Напротив, дневниковые записи Эйнштейна о биологических истоках якобы интеллектуальной неполноценности японцев, китайцев и индийцев лишены намеков и могут рассматриваться как расистские – в этих примерах люди описаны как биологически неполноценные, это явный признак расизма. Тревожный комментарий о том, что китайцы «вытеснят все остальные расы» также крайне убедительно это доказывает. Здесь Эйнштейн воспринимает иную «расу» как угрозу, что, как уже говорилось ранее, является одной из характеристик расистской идеологии. При этом запись, которая поразит современного читателя больнее всего, – это его притворное непонимание, как китайские мужчины могут находить своих женщин достаточно привлекательными, чтобы иметь с ними детей.
Все эти примеры вынуждают нас сделать вывод, что Эйнштейн действительно сделал несколько комментариев расистских и бесчеловечных, некоторые из них крайне неприятны, особенно для современного читателя. В этих личных заметках Эйнштейн поддерживал пресловутую неполноценность других «рас». Тем самым он как будто бы пошел дальше, чем публичная «идея расовости» немецко-еврейских и сионистских интеллектуалов, о которой говорилось выше – они, согласно историческим исследованиям, не утверждали никакого превосходства еврейского народа239. Я, конечно, не верю, что Эйнштейн поддерживал «относительно связную теорию» расизма. И он, конечно, никогда не говорил, что должны быть приняты какие-то конкретные меры против якобы «угрозы» других рас. Но он как будто бы не слишком сильно беспокоится, когда становится свидетелем сегрегации, например, в Гонконге.
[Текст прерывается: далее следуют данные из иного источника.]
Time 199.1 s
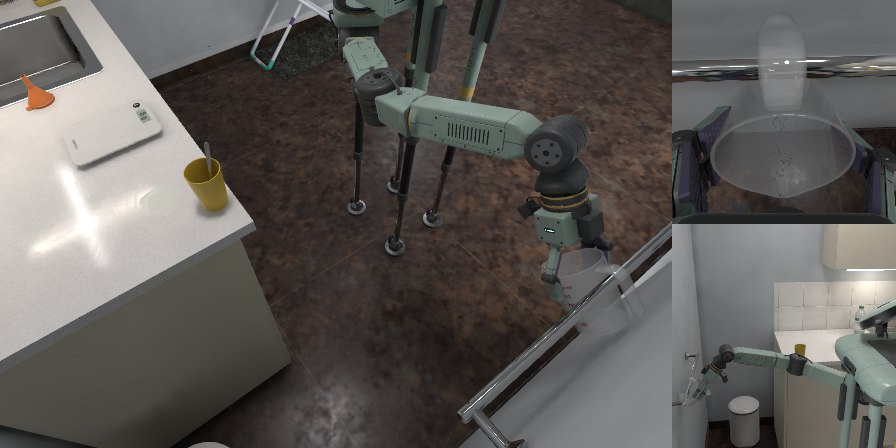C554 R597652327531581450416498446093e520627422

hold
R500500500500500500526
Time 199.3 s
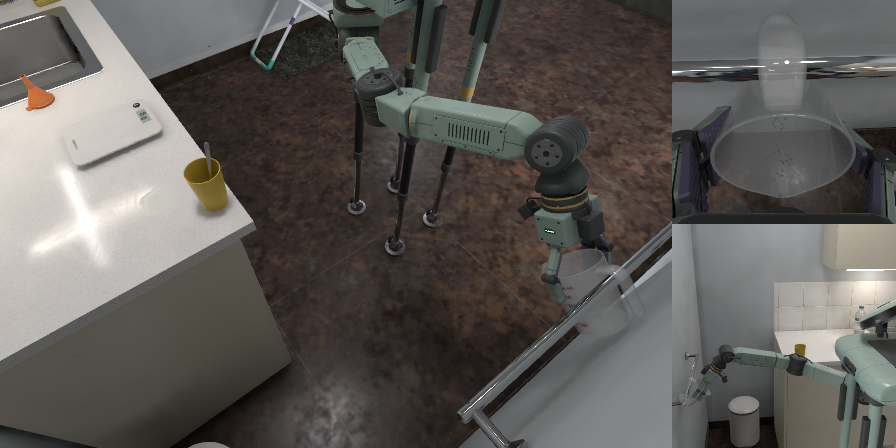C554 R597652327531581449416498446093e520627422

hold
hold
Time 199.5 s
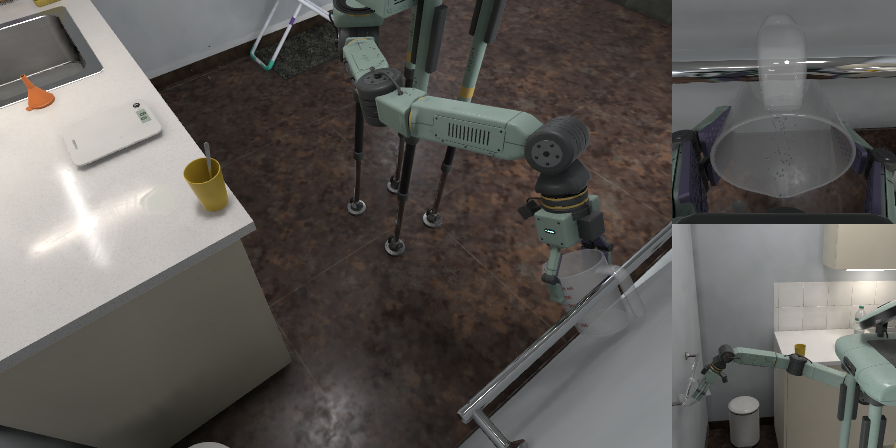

Таким образом, даже если он не поддерживает полностью развернутую идеологию расизма, я уверенно заявляю, что время от времени расизм Эйнштейна попадает в категорию «не столь связных стереотипов, образов, атрибуций и объяснений»240, которые он использует, чтобы оправдать различия, которые видит между членами разнообразных этнических групп.
Как история путешествий и туризма в современную эпоху объяснят нам характер путешествий Эйнштейна во время его поездки в Восточную Азию?
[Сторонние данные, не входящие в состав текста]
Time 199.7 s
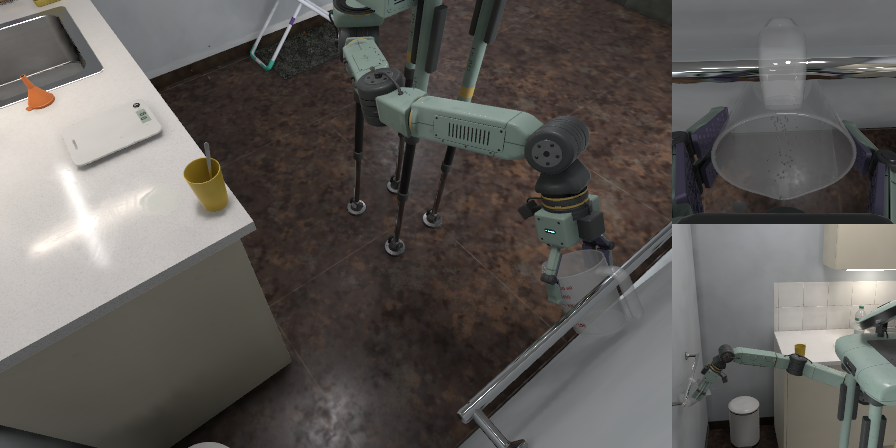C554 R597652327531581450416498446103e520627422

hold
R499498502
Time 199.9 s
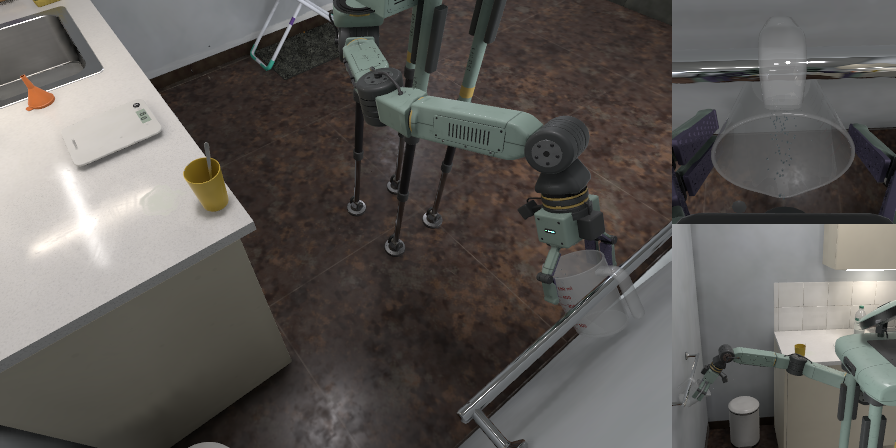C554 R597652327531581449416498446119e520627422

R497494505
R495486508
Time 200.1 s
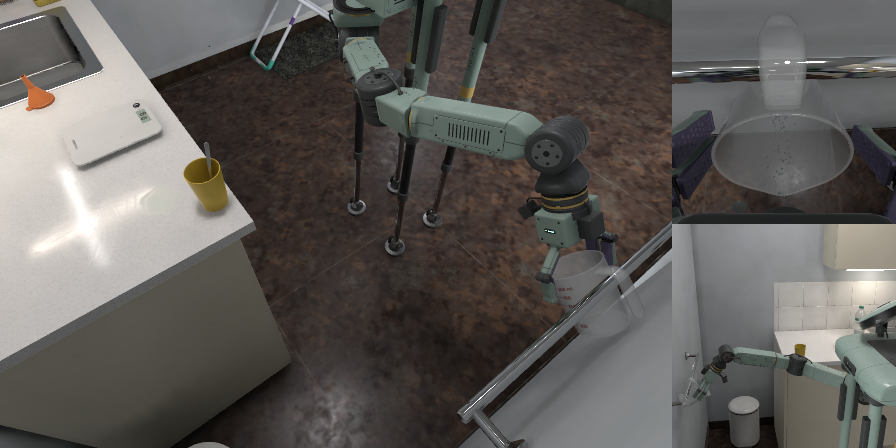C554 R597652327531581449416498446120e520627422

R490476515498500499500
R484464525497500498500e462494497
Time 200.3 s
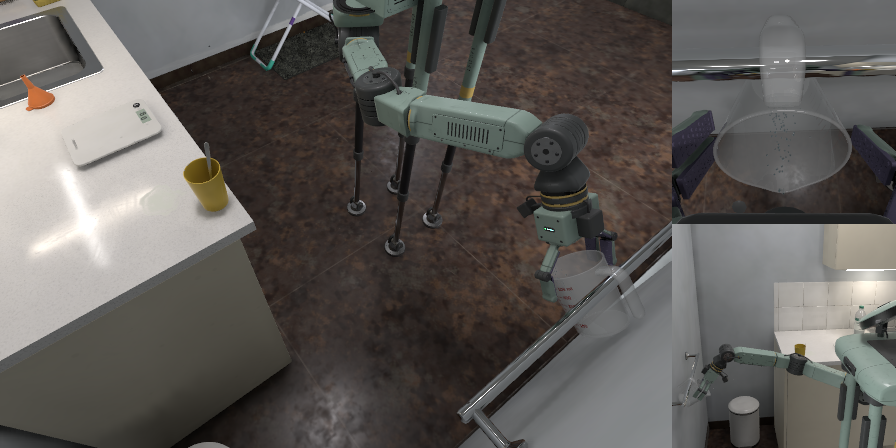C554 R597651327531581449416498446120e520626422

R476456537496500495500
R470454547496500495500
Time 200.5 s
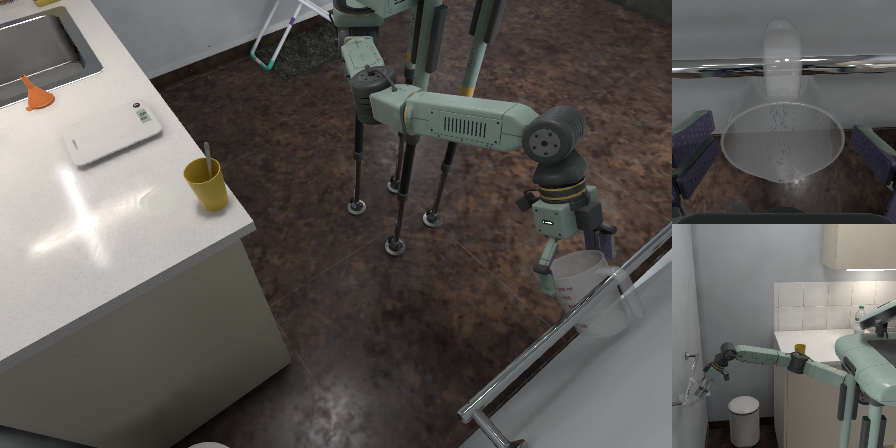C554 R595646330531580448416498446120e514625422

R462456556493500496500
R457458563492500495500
Путешествие часто означает путь к себе241. Специалист по микроистории, итальянец Эдоардо Гренди определяет туризм в индустриальную эпоху как «чрезвычайную форму нормального»242. Специалист по истории туризма Дин Макканнелл делает похожее заявление, когда пишет: «туристы находятся в поиске впечатлений, объектов и мест, которые позволяют им восстановить структуры, от которых они удалены в повседневности». Современные туристы ищут все большую аутентичность в других странах, которые посещают243. В эпоху колониализма это приводило либо к «ментальной обработке иностранного такими способами, которые часто позволяли заключить его в успокаивающие категории привычного… либо к реконструкции его как другого: экзотического, эротического, уступающего, превосходящего, опасного»244. Поход за «аутентичным другим» также рассматривается как поход за «аутентичным эго»245. Образ иностранца предопределен с помощью концепций родной культуры туриста246.
Многие историки туризма разграничивают понятия «путешественник» – тот, кто полон «исследовательского духа и самомотивации», и «турист» – тот, кто «реактивен, идет проторенными путями и ищет предсказуемых впечатлений заранее определенным способом»247. Длительные поездки Эйнштейна происходили на фоне зарождения современного массового туризма. После Первой мировой войны в Германии у людей резко возросло желание путешествовать. В отличие от предвоенного периода, путешествие теперь рассматривалось не как привилегия избранных, но как товар, который могли себе позволить различные слои населения248. Можно ли рассматривать поездку Эйнштейна в Восточную Азию как путь самопознания? Была ли она «чрезвычайной формой нормального»? Пытался ли он восстановить структуры, от которых был удален?
Начиная со второго дня путешествия Эйнштейн, кажется, собирается использовать поездку как возможность глубже узнать и осознать себя. То, что температура поднимается, кажется, помогает этому: «Солнце оживляет меня и стирает пропасть между Эго и Ид». Сразу вслед за этим Эйнштейн пишет, что первые дни на борту корабля в свободное время он читает уже упомянутый научный труд о связи между физиологией и типами личности, автором которого был немецкий психиатр Эрнст Кречмер. Поначалу он не находит книгу уместной: «В итоге могу определить, к какому типу принадлежат многие мои знакомые, а самого себя не могу, потому что я безнадежный гибрид». Но все же на следующий день он обнаруживает, что книга произвела на него глубокое впечатление, дав ему значительное понимание собственного характера. «Вчера меня выбило из колеи чтение Кречмера. Чувствовал себя как одержимый. Сверхчувствительность, перешедшая в безразличие. В подростковые годы внутренне заторможен и необщителен. Стеклянная стена между субъектом и другими людьми. Необоснованная подозрительность. Всепоглощающий бумажный мир. Аскетические импульсы»249.